А в детском саду пахло картоном – так пахли фанерные задние стенки шкафов, куда складывалась – даже если родители помогали – все равно складывалась, как раскладушка и запихивалась одежда и сменная обувь. А потом в притихшей большой комнате разносили кофе и над детскими сонными, чистыми от сна головами всходило желтое ненастоящее солнце, пахнущее овсяной кашей и теплым кофесмолоком, потому что другого напитка в детском саду не бывало. Шкафы и столы еще сладко посапывали и вся комната дрожала в светлом мареве, происходящем от того, что глаза еще слипались.
Вензель
В принципе им обоим в одну и ту же сторону. Они едут в одном и том же двенадцатом трамвае. Только он вошел на остановку раньше. В принципе им не о чем друг с другом говорить. В принципе – дурацкое выражение «в принципе».
Кто ты? Откуда?
Долина царей, древняя и просторная страсть и как все страсти – иссушающая. Голос, поющий в храме. Этот голос зашивал погоревший собор, врачевал людские язвы и волдыри на руках. Кто я, кто я? Господи, да сам семь раз в неделю задаю себе этот вопрос.
Музыка льется как кровь, и у нее нет имени. Она бессмертна, пока безымянна. В безымянную землю ушел Моцарт – как сквозь землю провалился. Было такое дело. Я вижу монастыри, разбухшие от фресок, как берега от половодья.

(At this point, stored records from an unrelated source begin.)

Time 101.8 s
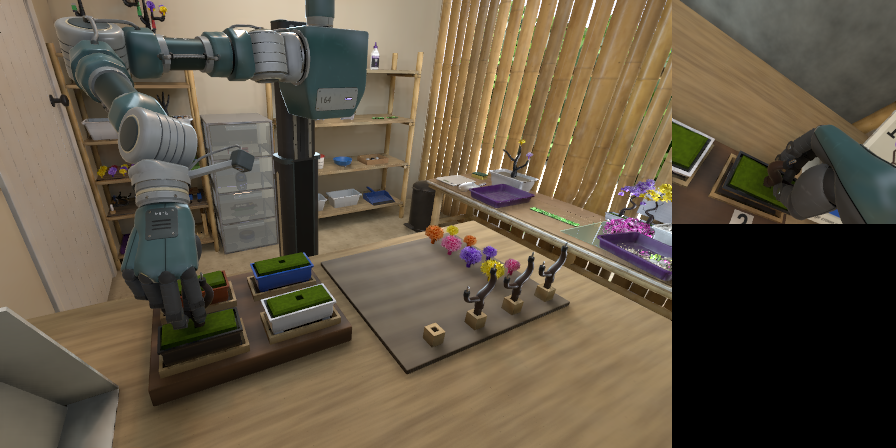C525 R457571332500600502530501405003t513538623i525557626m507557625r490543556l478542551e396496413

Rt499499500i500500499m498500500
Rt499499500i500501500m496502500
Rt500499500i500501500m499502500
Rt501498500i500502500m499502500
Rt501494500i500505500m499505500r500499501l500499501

В 92-ом я здесь был в последний раз.
Я почему-то вспомнил, как шатался по петербургским парадным – где-то в районе Моховой с уверенной тяжестью в районе сердца – найти и запрятать за пазуху какой-нибудь старый вензель и нашел его тогда на совершенно ничего не подозревающей лестнице. Есть такие лестницы, у которых потрясающе короткая память. Эта была одна из таких. Никак бы не смогла и не захотела вспомнить, что вензель на окошке в полутьме, нагнанной серым лифтом – все-таки был на втором, на том самом этаже. Именно отыскав этот отсутствующий вензель, я успокоился. Стекло, может быть, разбили мальчишки. Но вензелю никогда не будет до этого дела, его призрак – это уже переводная картинка бытия и я смогу додумать его. По той неприкаянно-ровной глади, которая занимает всю середину заново когда-то вставленного стекла, нельзя не отгадать очертания и резкий тихий свист вензеля. Я стоял и мысленно вырезал его. А когда вырезал, успокоился. Я всего лишь увеличил разрыв между какими-то волокнами памяти. И вензель вывалился из них живехонький, как пар валит изо рта. Пока он прилипал к стеклу и сохли последние сяжки, я ушел. Я не оглядывался: я не любитель разглядывать насекомых.
Улицы Питера вели себя как сговорчивые оркестранты, забывшие однако простирнуть и выгладить манишку – зато никто лучше них не мог играть так, как они сейчас – Пятую Шуберта или Сороковую Моцарта, которая, щурясь и поеживаясь, невольно смахивала на Сорок первую.
Я чувствую себя как в театральном гардеробе. Я что-то чудесное сдал в гардероб, а номерок потерял в антракте. А гардеробщик с накладными бровями и ружьем работает обер-церемонимейстером в чужих снах, где перед сновидящими говорит по-немецки именно тогда, когда они ни хрена не понимают по-немецки. А я понимаю самую чуточку и всегда разную чуточку. Поэтому он мне никогда не снится.